Training a Linear Regression seems much lower with caret than with lm
Hey! Thanks for the great package! I am using caret to be able to use a wide range of models directly, and this is really easy, thanks to caret. However, I realized that fitting a Linear Regression using caret's train function was slower than fitting stats::lm directly (see the benchmark reported below). Is there anything I'm missing in how I am doing the training using caret?
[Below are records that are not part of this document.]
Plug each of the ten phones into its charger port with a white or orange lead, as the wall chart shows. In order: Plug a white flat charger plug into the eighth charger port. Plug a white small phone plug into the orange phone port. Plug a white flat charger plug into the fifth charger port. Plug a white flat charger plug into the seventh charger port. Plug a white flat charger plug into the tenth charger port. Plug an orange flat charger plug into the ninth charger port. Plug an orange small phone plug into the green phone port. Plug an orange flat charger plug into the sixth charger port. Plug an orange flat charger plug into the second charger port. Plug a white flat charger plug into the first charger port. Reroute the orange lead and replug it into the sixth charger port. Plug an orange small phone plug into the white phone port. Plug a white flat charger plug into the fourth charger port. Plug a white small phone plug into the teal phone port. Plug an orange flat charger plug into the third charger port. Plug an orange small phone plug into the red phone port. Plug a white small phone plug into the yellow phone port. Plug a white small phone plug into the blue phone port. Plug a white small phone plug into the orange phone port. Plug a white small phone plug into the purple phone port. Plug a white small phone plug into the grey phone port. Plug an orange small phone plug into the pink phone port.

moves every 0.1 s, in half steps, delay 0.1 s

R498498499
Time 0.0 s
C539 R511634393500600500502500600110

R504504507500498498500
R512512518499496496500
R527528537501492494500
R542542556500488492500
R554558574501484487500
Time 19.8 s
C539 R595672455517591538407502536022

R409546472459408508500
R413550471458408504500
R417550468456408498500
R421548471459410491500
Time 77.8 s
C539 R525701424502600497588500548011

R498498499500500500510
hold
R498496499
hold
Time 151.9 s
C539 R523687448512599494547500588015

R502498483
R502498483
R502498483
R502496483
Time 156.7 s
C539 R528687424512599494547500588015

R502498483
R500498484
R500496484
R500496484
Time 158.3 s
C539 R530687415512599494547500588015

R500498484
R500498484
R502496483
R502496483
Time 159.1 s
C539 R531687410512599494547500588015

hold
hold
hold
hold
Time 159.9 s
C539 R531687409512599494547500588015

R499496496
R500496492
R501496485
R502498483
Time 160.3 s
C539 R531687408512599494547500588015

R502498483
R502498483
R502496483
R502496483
Here I don't want to tune any parameter nor perform any splitting of my data.
Thank you for your help!
Minimal, runnable code:
library(microbenchmark)
data("iris")
X <- iris[, -5]
base_lm <- function() {
stats::lm(Petal.Width ~ ., data = X)
}
caret_lm <- function() {
caret::train(Petal.Width ~ .,
data = X,
method = "lm",
trControl = caret::trainControl(method = "none")
)
}
res <- microbenchmark(NULL, base_lm(), caret_lm(), times = 50L)
print(res, unit = "ms")
#> Unit: milliseconds
#> expr min lq mean median uq
#> NULL 0.000009 0.000012 0.00003386 0.000030 0.000048
#> base_lm() 0.764566 0.854957 0.96419726 0.891547 0.945221
#> caret_lm() 154.067533 162.821262 196.87554234 164.597034 166.491618
#> max neval
#> 0.000077 50
#> 3.186349 50
#> 1766.592617 50
Session Info:
sessionInfo()
#> R version 4.1.2 (2021-11-01)
#> Platform: x86_64-pc-linux-gnu (64-bit)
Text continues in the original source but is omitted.